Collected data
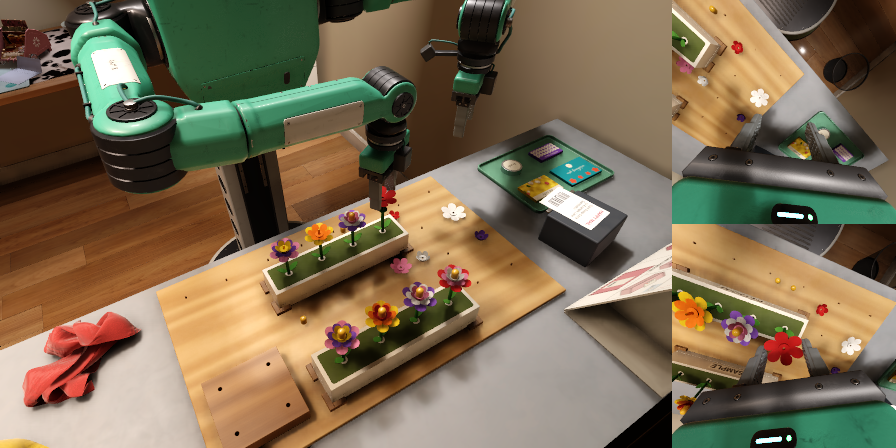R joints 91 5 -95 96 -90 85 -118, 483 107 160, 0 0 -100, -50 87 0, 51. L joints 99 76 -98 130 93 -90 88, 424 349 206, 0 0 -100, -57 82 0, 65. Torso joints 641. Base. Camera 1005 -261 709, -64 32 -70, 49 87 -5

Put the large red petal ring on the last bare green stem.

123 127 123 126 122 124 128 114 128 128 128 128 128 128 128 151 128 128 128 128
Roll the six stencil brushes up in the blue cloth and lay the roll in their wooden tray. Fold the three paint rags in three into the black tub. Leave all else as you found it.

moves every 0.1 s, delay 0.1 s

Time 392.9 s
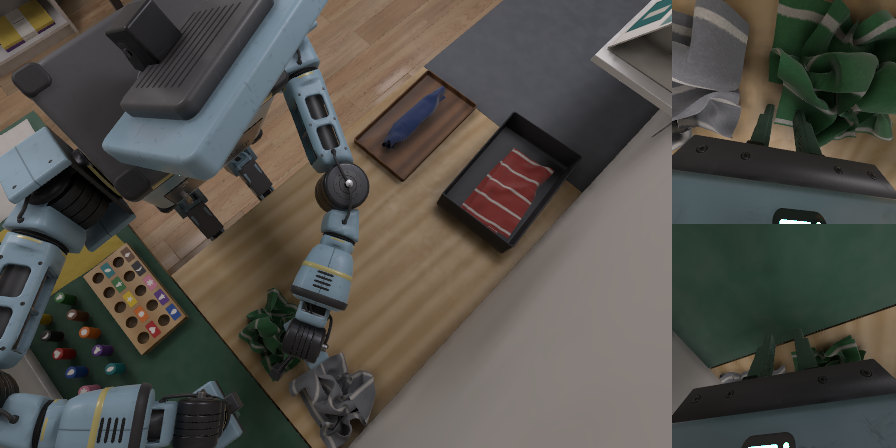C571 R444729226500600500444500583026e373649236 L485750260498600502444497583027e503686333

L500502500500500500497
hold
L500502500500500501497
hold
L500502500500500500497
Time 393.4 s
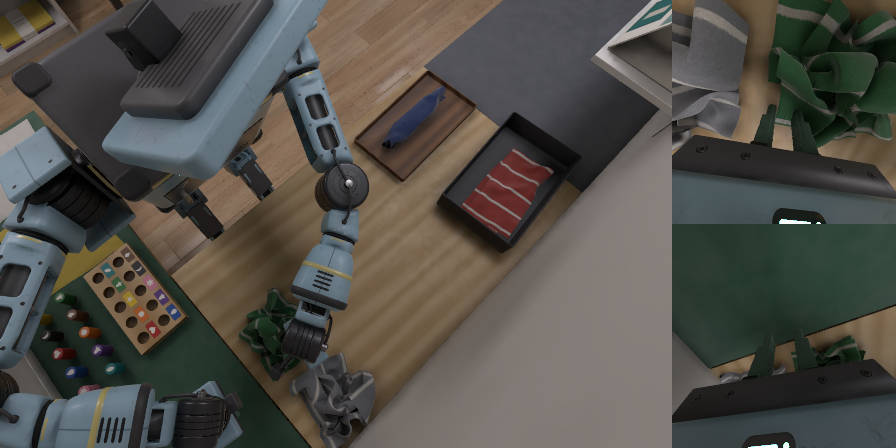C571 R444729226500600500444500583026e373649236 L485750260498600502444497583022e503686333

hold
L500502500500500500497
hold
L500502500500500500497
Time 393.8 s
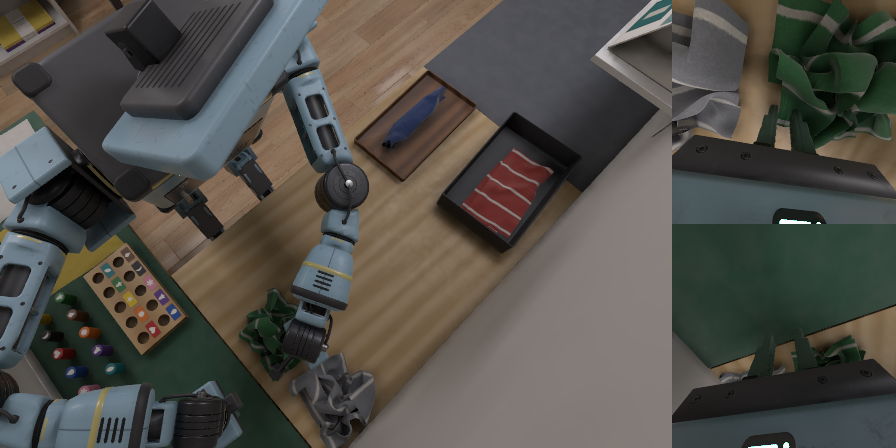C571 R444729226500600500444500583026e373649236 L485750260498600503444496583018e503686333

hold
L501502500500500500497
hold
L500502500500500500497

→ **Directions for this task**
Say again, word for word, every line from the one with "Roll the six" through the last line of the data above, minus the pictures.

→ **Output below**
Roll the six stencil brushes up in the blue cloth and lay the roll in their wooden tray. Fold the three paint rags in three into the black tub. Leave all else as you found it.

moves every 0.1 s, delay 0.1 s

Time 392.9 s
C571 R444729226500600500444500583026e373649236 L485750260498600502444497583027e503686333

L500502500500500500497
hold
L500502500500500501497
hold
L500502500500500500497
Time 393.4 s
C571 R444729226500600500444500583026e373649236 L485750260498600502444497583022e503686333

hold
L500502500500500500497
hold
L500502500500500500497
Time 393.8 s
C571 R444729226500600500444500583026e373649236 L485750260498600503444496583018e503686333

hold
L501502500500500500497
hold
L500502500500500500497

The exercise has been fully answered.